The strongest feature correlation to puzzle rating was with puzzle length, vizualized below.
The median puzzle rating increases as puzzle length increases.
We investigated the relationship between puzzle theme and puzzle ratings, as well.
The themes with median puzzle rating greater than 2,000
are as follows.
castling
quietMove
veryLong
underPromotion
mateIn5
enPassant
defensiveMove
zugswang
These are all themes that involve either relatively long puzzles or moves that are subtle, rare, or otherwise non-routine.
Meanwhile, bankRankMate
has the lowest median rating—these puzzles are generally considered to be quiet easy.
Finally, we looked at opening tag as it relates to puzzle rating.
The median rating is pretty consistent across openings. The Zukertort_Defense
and Amar_Gambit
are the only openings with a median rating over 2,000
, while the Borg_Opening
is the only opening with a median rating under 1,000
.
See
lichess_db_puzzle_eda_deviation.ipynb
for more details.
Rating deviation is very consistent across most features in the database. Two things that stood out from our investigations here are the following.
- The theme
equality
has a much higher median rating deviation than the other themes.

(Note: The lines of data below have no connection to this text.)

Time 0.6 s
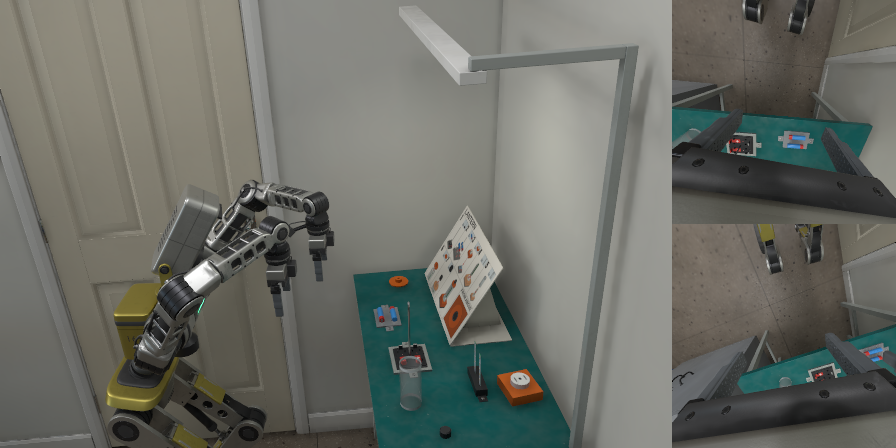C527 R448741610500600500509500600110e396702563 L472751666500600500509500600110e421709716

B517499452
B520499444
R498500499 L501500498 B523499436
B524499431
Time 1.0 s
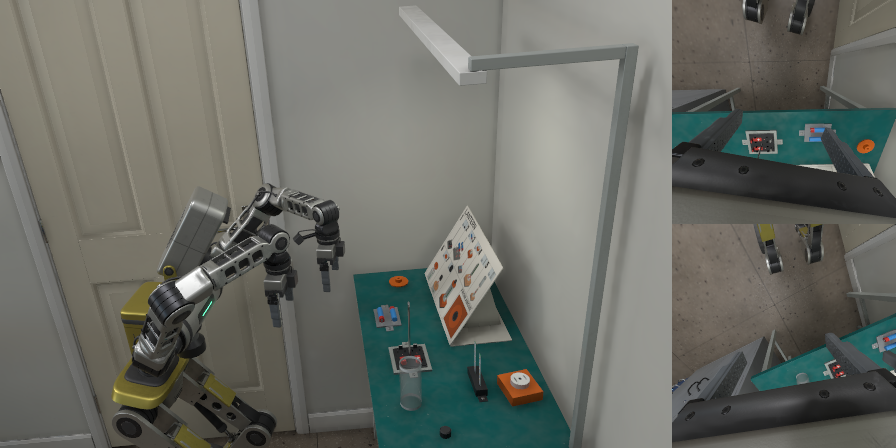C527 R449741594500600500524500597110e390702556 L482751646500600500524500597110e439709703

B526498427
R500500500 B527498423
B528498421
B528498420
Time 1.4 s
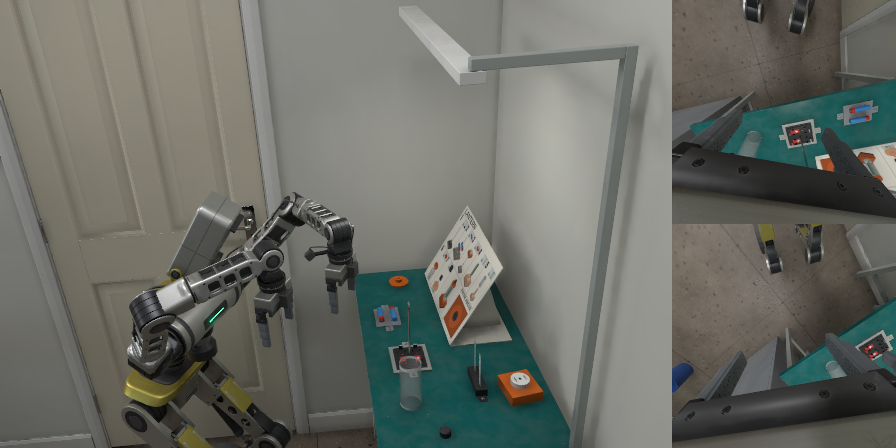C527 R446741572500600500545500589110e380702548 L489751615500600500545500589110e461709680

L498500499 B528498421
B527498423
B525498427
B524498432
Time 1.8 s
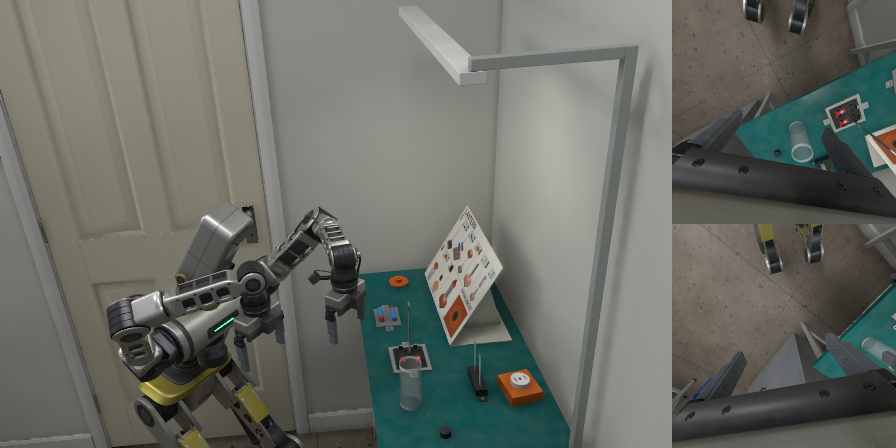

- The opening with the highest median rating deviation is the
Norwegian_Defense
.
See
lichess_db_puzzle_eda_popularity.ipynb
for more details.
Aside from the relationship between Puzzle_Length
and Rating
, the next strongest correlation was between Popularity
and Rating_Deviation
, visualized below.
Observe, as popularity increases, the median rating deviation decreases.
The other features seemed to have little impact on popularity—notably, median popularity is fairly stable when compared across themes.
Notably, the Queens_Pawn_Mengarini_Attack
is the opening with lowest median popularity.